On some of the underlying challenges & emerging trends in advertising on CTV in the domestic market
So challenges can also be opportunities, and some of the challenges we saw were in education, as India is still a country of high traditional spending. We need to educate advertisers on how CTV, as a digital medium, is a growing channel and an incremental reach medium at that. For instance, the festive season this time is all going to be about going back to retail, OOH, a massive print spend, and a big burst on television across brands. But did you get your username on CTV? Because OTT is where he spends close to one hour of his time daily. So that’s the first challenge in the ecosystem's education.
If we talk about trends, the growing trend is that gaming has grown by leaps and bounds on CTV and is going to become a destination. Another major trend is programmatic advertising via CTV to avoid spillovers. We are a country that does a lot of direct buying. But how do you integrate the user's journey across multiple ecosystems that he operates in into one experience? That’s where programmatic advertising comes into the picture.
On how can marketers maximise viewer engagement on ads and improve the ad viewing experience for users on CTV?
That’s an interesting premise because on CTV there are two kinds of ecosystems which clearly occupy the maximum number of users—one is the OTT or on-demand content, and the other is user-generated content (UGC) like YouTube, for instance.
What does a user tend to do when they see an ad on YouTube or CTV? Because you are trying to put a 20-second ad in a three-minute video, obviously, the user will want to skip it, as he’s not committed to a long duration in the UGC ecosystem.
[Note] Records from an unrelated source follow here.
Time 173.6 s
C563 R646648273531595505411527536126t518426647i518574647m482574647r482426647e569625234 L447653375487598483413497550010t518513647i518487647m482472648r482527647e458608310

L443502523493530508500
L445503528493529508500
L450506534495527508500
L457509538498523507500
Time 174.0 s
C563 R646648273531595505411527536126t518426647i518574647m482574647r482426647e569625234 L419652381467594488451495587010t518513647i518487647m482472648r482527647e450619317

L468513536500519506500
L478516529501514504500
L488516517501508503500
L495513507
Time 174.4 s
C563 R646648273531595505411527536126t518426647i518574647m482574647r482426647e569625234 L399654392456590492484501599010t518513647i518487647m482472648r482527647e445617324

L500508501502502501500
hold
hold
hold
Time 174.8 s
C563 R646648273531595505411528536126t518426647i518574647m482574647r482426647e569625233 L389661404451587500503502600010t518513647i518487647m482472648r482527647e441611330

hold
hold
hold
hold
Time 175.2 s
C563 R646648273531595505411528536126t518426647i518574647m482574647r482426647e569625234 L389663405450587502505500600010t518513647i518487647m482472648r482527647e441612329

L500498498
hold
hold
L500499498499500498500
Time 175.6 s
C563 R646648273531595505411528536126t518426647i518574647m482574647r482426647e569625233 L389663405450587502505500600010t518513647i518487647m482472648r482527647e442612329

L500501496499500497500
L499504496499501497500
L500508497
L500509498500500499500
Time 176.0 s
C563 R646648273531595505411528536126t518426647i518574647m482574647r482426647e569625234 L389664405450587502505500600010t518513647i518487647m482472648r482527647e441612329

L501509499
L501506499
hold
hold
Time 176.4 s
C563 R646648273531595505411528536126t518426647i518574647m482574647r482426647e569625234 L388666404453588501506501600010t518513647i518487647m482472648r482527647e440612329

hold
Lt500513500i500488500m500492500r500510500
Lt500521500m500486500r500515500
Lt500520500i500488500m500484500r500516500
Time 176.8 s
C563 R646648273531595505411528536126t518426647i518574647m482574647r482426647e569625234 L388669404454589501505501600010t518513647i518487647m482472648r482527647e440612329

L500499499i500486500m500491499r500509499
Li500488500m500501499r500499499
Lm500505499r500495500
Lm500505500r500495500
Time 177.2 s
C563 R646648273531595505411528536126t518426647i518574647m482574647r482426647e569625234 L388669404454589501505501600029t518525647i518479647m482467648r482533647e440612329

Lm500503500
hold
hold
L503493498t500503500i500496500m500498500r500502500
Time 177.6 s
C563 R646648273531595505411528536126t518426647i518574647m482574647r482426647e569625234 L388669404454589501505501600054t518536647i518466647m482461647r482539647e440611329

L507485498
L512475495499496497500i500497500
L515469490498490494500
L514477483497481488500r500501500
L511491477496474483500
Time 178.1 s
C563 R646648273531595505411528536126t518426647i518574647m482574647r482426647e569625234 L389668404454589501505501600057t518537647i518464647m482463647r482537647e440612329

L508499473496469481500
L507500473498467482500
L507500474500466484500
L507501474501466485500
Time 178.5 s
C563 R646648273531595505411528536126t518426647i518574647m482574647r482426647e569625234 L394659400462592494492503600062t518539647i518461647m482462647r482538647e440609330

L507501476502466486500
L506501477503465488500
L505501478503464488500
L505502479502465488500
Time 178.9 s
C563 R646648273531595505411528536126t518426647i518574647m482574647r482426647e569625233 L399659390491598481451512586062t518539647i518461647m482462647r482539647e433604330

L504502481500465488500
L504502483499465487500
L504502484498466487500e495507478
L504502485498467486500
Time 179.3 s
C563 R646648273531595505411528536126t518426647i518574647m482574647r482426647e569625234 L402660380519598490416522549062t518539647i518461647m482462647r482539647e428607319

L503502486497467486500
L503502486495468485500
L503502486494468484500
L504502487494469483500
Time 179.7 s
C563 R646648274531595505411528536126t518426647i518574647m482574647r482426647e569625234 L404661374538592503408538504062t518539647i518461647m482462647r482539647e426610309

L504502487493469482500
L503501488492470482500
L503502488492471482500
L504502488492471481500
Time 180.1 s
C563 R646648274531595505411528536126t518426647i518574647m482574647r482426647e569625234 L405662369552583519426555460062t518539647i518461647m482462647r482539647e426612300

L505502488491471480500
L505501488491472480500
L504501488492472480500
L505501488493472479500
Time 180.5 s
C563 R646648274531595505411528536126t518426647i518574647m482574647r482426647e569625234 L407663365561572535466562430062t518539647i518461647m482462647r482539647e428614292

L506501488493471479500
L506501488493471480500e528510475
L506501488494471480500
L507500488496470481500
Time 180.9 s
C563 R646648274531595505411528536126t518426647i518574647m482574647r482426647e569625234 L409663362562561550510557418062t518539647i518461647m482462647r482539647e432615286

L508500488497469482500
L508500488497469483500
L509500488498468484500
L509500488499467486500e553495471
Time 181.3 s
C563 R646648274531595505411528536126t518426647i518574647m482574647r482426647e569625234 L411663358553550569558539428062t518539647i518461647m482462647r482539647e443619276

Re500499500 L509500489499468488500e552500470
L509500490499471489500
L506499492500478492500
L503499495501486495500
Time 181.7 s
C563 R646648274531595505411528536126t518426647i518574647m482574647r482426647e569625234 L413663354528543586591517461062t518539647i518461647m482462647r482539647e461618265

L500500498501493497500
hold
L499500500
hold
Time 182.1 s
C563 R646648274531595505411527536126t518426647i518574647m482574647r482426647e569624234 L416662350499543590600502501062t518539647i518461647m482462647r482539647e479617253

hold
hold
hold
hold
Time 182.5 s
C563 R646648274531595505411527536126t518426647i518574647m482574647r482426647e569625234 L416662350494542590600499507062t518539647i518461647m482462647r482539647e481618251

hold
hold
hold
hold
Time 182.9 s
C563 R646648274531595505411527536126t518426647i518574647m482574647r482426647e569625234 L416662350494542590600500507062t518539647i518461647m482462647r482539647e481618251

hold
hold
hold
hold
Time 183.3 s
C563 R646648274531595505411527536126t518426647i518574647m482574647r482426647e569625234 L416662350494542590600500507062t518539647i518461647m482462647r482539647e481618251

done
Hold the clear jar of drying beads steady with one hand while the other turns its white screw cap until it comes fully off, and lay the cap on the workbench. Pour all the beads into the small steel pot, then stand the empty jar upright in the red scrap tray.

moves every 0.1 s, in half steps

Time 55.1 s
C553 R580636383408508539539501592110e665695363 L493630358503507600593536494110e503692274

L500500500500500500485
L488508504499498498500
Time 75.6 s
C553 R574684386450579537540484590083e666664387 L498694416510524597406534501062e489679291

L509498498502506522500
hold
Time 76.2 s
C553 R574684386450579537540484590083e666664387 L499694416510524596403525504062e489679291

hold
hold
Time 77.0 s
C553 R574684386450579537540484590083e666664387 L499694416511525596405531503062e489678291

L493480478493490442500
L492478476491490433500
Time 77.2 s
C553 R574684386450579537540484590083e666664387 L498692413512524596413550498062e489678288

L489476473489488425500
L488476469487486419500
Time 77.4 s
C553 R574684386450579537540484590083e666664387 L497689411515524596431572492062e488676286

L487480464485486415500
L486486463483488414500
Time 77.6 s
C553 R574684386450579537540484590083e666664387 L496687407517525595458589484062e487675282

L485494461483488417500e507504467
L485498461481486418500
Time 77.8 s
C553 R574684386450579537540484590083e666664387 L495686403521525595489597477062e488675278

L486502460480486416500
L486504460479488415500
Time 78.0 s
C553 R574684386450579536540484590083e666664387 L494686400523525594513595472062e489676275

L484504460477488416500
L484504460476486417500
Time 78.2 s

But the user's behaviour on OTT is very different, where on an average he spends an hour. He’s committed to spending longer there and hence doesn’t mind watching a 20-second ad here.
Also, a CTV can create an ecosystem that enables a user to retain the ad better for all kinds of segments like beauty, cosmetics, autos, FMCG, etc. Ad retention and a CTA (call to action) are created via omnichannel audience targeting, CTV Household Sync, and drive-to-store technologies which get them to act upon that ad. Because at the end of the day, what is advertising for if not to act upon it?
On how does the India market differ from the US and European markets in this aspect
I think the US and Europe are supremely evolved markets. They saw the trend almost three to four years ago. And the US is nearly 90 per cent penetrated by connected TV networks—it's a very high CTV market. The European Union is very similar, though it obviously has GDPR (General Data Protection Regulation) laws and other regulations that affect how users are tracked. But in both the global markets, the share of CTV impressions is bigger than the share of mobile screen impressions, which is a big thing.
If you look at the US today, there’s nothing called "traditional TV advertising" there. 90 per cent of ads go on CTV. All ads are being served programmatically, not even direct buys. They have moved from a system dealing with multiple publishers. So, that’s the evolution and mindset that we are moving towards.
If you compare it to India, it’s a very small market in terms of adoption. It's been just two years since we started CTV advertising. So it's early days, but last year we moved almost 30-40 per cent. We have seen the CTV reach go from six million to nine million and now to 14 million, and the pace is only increasing Q-o-Q. So, while the size of the market is small today, the adoption rate is very high in the domestic market. CTV is growing at 30 per cent Y-o-Y and we predict that it will be 40-50 million by 2025. So, even as the Indian market is small, it is surely packing a big punch. CTVs are here to stay and grow.